Cabe destacar que desde 2016 la Sugef realiza esa prueba para el Sistema de Intermediación Financiera, a fin de evaluar la capacidad de resistencia “de las entidades financieras a nivel individual, en dos escenarios macroeconómicos, uno base, con mayor probabilidad de ocurrencia, y otro adverso, que plantea un fuerte deterioro económico y financiero, con baja probabilidad de ocurrencia”, así como para “conocer el grado de avance de las entidades para desarrollar sus propios modelos de medición del riesgo de crédito”.

Según indica, la prueba que analizó datos de todo el 2022, se realizó durante el 2023 “y los resultados fueron comunicados a las entidades en diciembre de 2023 y publicados por primera vez, el 30 de enero del 2024 según lo acordado por el Conassif”.

No obstante, en enero del 2023 la misma superintendencia había detallado un plan de entrega de informaciones, según el cual recibirían de las entidades el cálculo del ISP en marzo, junio, septiembre y diciembre de cada año y debían publicarlo “a más tardar al vigésimo día hábil del mes siguiente según corresponda”, además de que en la documentación se indica que los resultados anuales se divulgarían el 30 abril de 2023.

El economista dijo que “de acuerdo con el calendario establecido, la superintendencia supo del estado de la suficiencia patrimonial a más tardar en marzo (2023)”, es decir, que aunque hayan publicado el estudio meses después, ya conocían la situación y pudieron tomar medidas antes, agregó.

Faltó anticipar medidas

Olivares destacó que en el escenario “adverso” que planteó la prueba se basaba en la posibilidad de inflaciones de -1,7%, 0,6% y 4,5% en los tres años proyectados (2023, 2024 y 2025), que distan mucho de la realidad que hasta el momento ha enfrentado el país, con niveles negativos de inflación, por lo que la situación de la cooperativa se agravó aún más.

Además, el economista cuestionó si la Sugef ordenó acciones correctivas para prevenir ese escenario, pues de acuerdo con la norma, la cooperativa estaría en riesgo de caer en el peor nivel de irregularidad y debían, por reglamento, aplicarse restricciones a la distribución de utilidades, capitalización y otras medidas para reducción de los riesgos.

La superintendencia indicó que había establecido un requerimiento a Coopeservidores que impedía la distribución de los excedentes del 2022, “cuya condición suspensiva fue satisfecha hasta en mayo de 2023”, aunque no se detalló si la razón que motivó esa medida fue justamente por los deficientes resultados de la prueba de estrés.

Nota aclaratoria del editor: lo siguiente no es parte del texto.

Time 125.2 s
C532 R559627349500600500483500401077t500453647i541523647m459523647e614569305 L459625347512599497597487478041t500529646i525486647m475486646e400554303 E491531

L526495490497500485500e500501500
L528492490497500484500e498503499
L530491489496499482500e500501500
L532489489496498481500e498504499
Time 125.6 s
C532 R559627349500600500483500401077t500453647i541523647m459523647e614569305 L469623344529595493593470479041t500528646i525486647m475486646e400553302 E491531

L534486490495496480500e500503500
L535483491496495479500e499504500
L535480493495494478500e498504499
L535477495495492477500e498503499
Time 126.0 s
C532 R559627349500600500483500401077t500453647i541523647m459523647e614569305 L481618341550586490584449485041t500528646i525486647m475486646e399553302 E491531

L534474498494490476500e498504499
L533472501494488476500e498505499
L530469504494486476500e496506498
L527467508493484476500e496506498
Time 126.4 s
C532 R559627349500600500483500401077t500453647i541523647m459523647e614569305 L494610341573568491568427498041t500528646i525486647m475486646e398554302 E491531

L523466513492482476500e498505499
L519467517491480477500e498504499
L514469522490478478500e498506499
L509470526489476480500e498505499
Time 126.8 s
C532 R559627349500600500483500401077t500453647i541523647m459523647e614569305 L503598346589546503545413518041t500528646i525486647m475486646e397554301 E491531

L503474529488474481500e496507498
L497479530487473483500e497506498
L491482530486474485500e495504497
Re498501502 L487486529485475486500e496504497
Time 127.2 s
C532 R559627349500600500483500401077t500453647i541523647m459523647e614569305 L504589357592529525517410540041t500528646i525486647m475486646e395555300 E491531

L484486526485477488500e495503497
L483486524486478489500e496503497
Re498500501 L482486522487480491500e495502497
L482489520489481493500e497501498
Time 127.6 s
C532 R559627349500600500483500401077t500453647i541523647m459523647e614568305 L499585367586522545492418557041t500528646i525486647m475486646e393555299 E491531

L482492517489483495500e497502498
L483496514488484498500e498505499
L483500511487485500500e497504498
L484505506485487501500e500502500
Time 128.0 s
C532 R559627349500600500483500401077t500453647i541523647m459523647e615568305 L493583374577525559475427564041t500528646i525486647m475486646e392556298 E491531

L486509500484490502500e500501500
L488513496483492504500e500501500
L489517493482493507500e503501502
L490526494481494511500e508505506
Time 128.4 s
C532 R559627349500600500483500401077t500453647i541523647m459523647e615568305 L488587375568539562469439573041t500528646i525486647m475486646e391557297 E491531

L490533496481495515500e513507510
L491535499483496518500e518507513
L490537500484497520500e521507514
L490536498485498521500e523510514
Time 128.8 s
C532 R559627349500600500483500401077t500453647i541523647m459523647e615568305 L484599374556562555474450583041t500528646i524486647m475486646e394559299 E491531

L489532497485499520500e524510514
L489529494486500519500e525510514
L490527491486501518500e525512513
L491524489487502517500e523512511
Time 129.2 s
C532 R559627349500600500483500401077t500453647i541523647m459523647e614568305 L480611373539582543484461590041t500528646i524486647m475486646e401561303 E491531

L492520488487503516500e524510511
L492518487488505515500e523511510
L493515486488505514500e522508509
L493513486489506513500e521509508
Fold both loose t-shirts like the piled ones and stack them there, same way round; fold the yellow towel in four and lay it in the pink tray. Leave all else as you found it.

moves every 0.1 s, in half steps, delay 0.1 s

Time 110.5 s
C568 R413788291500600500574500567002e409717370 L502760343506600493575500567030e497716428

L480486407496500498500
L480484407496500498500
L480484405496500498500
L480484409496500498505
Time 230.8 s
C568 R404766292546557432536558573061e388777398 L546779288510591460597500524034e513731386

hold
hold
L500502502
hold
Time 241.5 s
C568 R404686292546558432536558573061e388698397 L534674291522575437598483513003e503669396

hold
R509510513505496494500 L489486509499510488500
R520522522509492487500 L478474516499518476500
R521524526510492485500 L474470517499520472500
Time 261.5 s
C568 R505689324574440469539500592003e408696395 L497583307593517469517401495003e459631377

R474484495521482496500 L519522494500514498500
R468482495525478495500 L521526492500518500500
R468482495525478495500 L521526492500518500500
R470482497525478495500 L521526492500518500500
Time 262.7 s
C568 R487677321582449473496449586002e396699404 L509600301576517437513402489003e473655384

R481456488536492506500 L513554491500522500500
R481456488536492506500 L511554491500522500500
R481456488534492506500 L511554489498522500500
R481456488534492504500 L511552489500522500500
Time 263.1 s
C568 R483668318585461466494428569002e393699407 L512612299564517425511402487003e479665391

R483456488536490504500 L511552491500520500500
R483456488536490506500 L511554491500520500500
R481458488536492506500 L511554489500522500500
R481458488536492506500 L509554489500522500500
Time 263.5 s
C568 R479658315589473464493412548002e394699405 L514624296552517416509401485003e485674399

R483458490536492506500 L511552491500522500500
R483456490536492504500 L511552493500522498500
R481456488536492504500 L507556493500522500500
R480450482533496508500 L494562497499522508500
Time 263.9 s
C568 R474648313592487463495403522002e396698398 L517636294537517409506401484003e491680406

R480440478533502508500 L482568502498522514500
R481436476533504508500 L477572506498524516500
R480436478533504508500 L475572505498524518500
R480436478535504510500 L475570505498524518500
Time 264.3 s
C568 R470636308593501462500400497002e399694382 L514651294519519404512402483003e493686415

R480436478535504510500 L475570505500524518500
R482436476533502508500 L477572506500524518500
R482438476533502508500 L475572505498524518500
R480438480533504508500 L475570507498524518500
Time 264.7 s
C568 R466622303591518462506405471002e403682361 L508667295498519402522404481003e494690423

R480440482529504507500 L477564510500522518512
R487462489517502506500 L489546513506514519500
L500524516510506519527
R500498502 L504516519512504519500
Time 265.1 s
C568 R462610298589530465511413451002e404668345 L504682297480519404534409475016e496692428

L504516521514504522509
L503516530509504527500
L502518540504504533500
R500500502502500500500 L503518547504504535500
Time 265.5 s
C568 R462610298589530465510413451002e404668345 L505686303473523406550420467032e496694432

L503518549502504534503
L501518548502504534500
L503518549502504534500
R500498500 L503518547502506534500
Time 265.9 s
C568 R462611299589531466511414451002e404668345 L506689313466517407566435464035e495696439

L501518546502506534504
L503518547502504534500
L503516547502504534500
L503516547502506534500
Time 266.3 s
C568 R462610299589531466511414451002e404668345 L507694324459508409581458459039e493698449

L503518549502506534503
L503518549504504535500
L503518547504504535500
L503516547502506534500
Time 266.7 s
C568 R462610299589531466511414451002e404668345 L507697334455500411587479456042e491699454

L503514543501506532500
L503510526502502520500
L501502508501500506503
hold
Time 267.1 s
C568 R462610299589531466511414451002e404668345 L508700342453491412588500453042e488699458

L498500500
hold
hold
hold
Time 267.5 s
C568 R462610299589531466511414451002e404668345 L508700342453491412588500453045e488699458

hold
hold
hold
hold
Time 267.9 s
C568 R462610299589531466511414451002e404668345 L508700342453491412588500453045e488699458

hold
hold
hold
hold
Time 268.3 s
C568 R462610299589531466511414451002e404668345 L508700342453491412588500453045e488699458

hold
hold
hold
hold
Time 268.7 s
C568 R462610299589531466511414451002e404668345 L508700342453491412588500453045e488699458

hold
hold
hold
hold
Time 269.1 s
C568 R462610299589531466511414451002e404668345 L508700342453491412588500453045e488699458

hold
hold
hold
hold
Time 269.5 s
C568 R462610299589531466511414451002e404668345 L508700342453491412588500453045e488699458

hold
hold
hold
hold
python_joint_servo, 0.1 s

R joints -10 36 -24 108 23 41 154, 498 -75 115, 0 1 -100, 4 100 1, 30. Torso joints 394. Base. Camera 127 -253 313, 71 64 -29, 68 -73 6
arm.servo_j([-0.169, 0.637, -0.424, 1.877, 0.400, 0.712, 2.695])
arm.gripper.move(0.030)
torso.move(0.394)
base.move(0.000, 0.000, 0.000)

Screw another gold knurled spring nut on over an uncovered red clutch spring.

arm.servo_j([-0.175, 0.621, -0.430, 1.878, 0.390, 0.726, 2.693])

Tampoco se conoce si la suspensión de entrega de excedentes fue parcial o absoluta, de modo que solo puede interpretarse, según Olivares, que en el “mejor de los escenarios” la relación entre el patrimonio destinado a enfrentar riesgos de la cooperativa y sus obligaciones era inferior al 9% y en el peor (si no se pagó nada) significaría que “la situación es muy grave”, pues implicaría que el dinero dispuesto para cubrir riesgos representaba menos del 7% de las obligaciones.

El economista analizó los resultados financieros entregados por Coopeservidores a la autoridad financiera y destacó que ya desde 2021 se evidenciaba una ajustada relación entre sus bienes y sus obligaciones, pero empeoró en 2022 cuando el valor de sus activos se redujo en ₡6.221.303.933 y sus obligaciones crecieron en ₡3.955.927.531.

Ahí, dice Olivares, es evidente que hay una serie de malas decisiones, que se puede inferir, se debe a que se dieron préstamos a personas que no podían pagar. “Esa es una situación riesgosa para el interés público, las autoridades tenían que actuar e incluso la ley les dice cómo actuar”, indicó.

UNIVERSIDAD consultó a la superintendencia si existen informes de auditoría de la cooperativa en los últimos dos años y pidió copia de esos documentos. La oficina de prensa en respuesta, se refirió solamente al BUST.

Este Semanario solicitó también copia de las actas de Junta Directiva en que se haya discutido el BUST 2022, pero al cierre de edición no se ha recibido esos documentos.